God is a Spirit: and they that worship him must worship him in spirit and in truth. John 4:24


After the Assyrians overthrew the northern tribes, they brought in settlers from various pagan nations to ensure the discontinuance of that rebellious nation (2 Kings 17:24). These heathen people intermarried with the residue from Ephraim and Manasseh in the land. At the appointment of the king of Assyria, this mixed multitude was taught by an apostate priest from the northern tribes (2 Kings 17:26-28). As a result, the Samaritans practiced a mixture of pagan idolatry and apostate Hebraic religion. The Bible record states of the Samaritans: ‘They feared the LORD, and served their own gods, after the manner of the nations whom they carried away from thence’ (2 Kings 17:33).

During the discourse in which Jesus revealed His Messiahship to the woman of Samaria, He made no allusions regarding the sham-religion of her people, saying to her: ‘Ye worship ye know not what: we know what we worship: for salvation is of the Jews’ (John 14:22). Pagan idolaters generally claimed that their idols were representations of a spirit or a force of nature. The Samaritans claimed their idols represented the God of Abraham. Yet to worship God contrary to the truth of His Word is not to worship God at all. It is the devil who reaps in all false worship such as that conducted in the Samaritan temple at Mt. Gerazim.

The crucial statement that Jesus delivered to this erring seeker of truth was: ‘God is a Spirit: and they that worship him must worship him in spirit and in truth’ (John 4:24). Which is to say, do not be deceived that God will receive your worship to Him while you conduct it contrary to the truth of His Word. Do not think that while you manifest a spirit of rebellion, by sinning against Him, that God will be pleased with your outward acts of devotion.

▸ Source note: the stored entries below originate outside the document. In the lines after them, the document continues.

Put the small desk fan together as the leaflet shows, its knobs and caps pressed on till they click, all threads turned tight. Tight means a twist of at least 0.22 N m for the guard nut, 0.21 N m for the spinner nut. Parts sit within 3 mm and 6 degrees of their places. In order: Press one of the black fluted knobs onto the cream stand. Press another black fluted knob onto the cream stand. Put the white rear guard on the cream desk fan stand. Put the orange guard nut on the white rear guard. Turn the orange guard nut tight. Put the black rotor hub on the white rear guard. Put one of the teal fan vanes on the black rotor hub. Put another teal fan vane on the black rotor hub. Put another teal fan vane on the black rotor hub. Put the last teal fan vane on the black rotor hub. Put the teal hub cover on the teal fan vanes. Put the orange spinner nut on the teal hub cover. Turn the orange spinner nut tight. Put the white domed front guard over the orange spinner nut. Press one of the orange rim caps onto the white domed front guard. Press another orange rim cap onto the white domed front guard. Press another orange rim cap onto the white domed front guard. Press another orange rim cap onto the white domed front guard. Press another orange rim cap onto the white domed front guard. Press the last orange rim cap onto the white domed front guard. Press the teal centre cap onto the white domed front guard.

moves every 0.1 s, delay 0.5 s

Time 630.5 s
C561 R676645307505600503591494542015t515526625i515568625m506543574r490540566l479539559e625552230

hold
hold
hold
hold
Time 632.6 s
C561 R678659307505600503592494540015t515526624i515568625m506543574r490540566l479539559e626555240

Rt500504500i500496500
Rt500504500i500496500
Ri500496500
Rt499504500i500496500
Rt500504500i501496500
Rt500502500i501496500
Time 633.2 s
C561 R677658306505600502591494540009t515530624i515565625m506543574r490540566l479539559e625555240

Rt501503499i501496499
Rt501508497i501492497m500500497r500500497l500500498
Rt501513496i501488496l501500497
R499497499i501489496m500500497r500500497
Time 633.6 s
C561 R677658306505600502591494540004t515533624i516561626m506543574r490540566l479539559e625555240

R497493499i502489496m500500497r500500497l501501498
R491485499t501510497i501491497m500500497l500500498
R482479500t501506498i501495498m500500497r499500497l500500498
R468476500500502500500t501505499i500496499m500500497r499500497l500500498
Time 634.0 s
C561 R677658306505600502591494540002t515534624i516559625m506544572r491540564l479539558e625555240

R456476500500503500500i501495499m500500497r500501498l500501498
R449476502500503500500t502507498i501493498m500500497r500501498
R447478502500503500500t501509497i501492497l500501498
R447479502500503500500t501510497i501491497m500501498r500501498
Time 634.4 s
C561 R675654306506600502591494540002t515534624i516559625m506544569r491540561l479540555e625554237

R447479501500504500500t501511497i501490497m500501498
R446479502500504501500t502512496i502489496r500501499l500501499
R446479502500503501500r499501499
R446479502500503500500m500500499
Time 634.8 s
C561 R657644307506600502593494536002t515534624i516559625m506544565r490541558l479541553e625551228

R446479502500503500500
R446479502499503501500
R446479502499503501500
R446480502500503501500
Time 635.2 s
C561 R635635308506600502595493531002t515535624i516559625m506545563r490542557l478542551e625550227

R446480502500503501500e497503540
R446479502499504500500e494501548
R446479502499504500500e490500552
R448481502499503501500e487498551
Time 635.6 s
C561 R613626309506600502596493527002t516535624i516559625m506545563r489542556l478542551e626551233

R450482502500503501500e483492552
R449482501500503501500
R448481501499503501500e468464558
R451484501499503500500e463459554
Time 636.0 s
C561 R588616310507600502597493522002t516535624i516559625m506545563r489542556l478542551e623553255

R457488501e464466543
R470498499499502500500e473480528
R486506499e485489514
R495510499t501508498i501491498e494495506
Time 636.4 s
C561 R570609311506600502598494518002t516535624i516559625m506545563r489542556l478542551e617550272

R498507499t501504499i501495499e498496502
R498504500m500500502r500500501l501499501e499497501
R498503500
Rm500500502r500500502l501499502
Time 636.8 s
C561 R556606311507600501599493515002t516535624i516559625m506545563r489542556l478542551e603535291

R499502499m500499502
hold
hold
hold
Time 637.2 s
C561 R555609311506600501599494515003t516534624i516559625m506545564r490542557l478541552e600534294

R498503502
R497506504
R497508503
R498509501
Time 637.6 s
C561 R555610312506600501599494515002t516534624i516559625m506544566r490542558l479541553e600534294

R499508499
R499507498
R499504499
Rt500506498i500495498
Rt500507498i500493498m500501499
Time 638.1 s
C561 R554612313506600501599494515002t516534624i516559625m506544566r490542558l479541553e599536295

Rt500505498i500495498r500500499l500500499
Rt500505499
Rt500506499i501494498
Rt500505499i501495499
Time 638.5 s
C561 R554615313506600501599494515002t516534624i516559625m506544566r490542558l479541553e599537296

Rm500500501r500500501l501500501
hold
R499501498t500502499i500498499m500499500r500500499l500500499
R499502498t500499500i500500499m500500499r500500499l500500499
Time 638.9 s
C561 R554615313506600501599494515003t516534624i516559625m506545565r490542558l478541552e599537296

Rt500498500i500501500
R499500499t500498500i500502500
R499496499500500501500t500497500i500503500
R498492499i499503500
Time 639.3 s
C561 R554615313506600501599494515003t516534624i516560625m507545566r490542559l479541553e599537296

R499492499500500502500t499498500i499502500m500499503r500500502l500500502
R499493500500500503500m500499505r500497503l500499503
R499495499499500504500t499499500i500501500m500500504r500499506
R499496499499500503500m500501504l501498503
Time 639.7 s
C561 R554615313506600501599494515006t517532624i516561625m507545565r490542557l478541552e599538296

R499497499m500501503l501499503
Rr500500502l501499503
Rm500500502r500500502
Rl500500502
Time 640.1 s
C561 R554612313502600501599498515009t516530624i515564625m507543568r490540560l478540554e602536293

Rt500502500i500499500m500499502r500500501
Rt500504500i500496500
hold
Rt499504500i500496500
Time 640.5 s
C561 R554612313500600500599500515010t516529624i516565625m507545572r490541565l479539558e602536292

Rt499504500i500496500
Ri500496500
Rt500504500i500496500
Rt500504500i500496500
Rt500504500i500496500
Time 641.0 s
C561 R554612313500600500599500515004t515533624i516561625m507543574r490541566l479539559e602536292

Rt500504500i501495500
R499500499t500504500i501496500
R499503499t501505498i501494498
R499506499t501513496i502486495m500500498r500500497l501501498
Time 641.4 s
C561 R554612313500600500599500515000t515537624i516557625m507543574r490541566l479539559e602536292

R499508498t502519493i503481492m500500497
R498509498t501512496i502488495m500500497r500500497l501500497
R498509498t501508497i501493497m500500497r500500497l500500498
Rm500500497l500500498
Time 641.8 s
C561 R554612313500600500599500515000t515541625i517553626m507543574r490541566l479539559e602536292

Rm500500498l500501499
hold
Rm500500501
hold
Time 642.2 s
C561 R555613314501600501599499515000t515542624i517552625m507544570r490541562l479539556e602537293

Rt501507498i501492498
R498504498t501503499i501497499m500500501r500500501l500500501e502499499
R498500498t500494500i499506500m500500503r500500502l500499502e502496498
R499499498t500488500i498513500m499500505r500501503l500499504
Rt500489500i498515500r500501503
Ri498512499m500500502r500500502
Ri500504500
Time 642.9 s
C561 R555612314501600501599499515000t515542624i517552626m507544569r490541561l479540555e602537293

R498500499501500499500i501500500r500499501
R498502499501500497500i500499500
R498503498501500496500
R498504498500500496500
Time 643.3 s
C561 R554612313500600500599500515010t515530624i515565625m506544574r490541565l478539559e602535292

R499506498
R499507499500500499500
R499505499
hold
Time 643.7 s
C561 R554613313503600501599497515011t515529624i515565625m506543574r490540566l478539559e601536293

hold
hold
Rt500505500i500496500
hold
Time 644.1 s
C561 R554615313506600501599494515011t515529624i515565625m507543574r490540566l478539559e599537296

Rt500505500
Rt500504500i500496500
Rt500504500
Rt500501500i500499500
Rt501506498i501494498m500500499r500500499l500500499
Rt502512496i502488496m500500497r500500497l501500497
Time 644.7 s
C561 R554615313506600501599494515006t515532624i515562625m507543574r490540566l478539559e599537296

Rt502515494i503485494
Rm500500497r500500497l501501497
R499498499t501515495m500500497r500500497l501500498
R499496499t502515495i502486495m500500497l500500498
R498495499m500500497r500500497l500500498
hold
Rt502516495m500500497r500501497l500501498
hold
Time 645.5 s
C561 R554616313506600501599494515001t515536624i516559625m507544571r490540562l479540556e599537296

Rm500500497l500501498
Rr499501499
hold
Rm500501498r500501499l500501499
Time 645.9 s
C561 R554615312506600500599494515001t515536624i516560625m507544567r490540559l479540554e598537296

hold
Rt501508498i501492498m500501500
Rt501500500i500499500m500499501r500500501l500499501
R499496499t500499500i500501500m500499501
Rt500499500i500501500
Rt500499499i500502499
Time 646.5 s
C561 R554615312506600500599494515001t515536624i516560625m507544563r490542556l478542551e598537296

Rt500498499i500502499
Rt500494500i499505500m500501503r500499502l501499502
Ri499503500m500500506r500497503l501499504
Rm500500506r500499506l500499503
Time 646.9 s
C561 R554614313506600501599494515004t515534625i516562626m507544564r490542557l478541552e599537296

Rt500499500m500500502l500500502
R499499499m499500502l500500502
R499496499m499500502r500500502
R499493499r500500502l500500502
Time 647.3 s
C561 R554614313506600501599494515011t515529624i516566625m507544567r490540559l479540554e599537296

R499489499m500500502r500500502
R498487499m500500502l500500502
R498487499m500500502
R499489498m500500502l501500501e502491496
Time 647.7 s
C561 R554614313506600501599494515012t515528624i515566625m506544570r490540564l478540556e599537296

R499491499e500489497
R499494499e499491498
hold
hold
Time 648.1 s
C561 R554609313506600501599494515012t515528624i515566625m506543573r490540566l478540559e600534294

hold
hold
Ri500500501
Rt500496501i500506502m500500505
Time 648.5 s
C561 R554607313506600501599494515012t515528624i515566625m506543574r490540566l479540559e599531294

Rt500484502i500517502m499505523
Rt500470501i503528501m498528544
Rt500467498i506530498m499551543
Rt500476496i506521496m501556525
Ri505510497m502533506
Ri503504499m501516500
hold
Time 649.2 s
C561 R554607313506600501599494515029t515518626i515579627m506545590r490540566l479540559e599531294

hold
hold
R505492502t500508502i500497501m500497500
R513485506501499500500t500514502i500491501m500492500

God is a spirit, and all hearts are naked before Him. It is not to be understood by this that Jesus was teaching that God is purely an immaterial spirit, as trinitarian theologians misapply this verse to support their own species of idolatry. It is also said that ‘God is love’ (1 John 4:8), and that ‘our God is a consuming fire’ (Hebrews 12:29). What was being conveyed by the Lord to the woman of Samaria was that unlike the dumb idols she worshipped, ‘which see not, nor hear, nor know’, the omniscience that God has through His Spirit enables Him to read the virtue or iniquity in His professed worshippers as an open book. Not only this, it is only through His Spirit that we may hold communion with Him, as we are instructed to be ‘praying always with all prayer and supplication in the Spirit’ (Ephesians 6:8).

As Jesus revealed to this woman, it is heartfelt devotion offered according to truth which God desires from His created intelligences. Any less is a lame offering.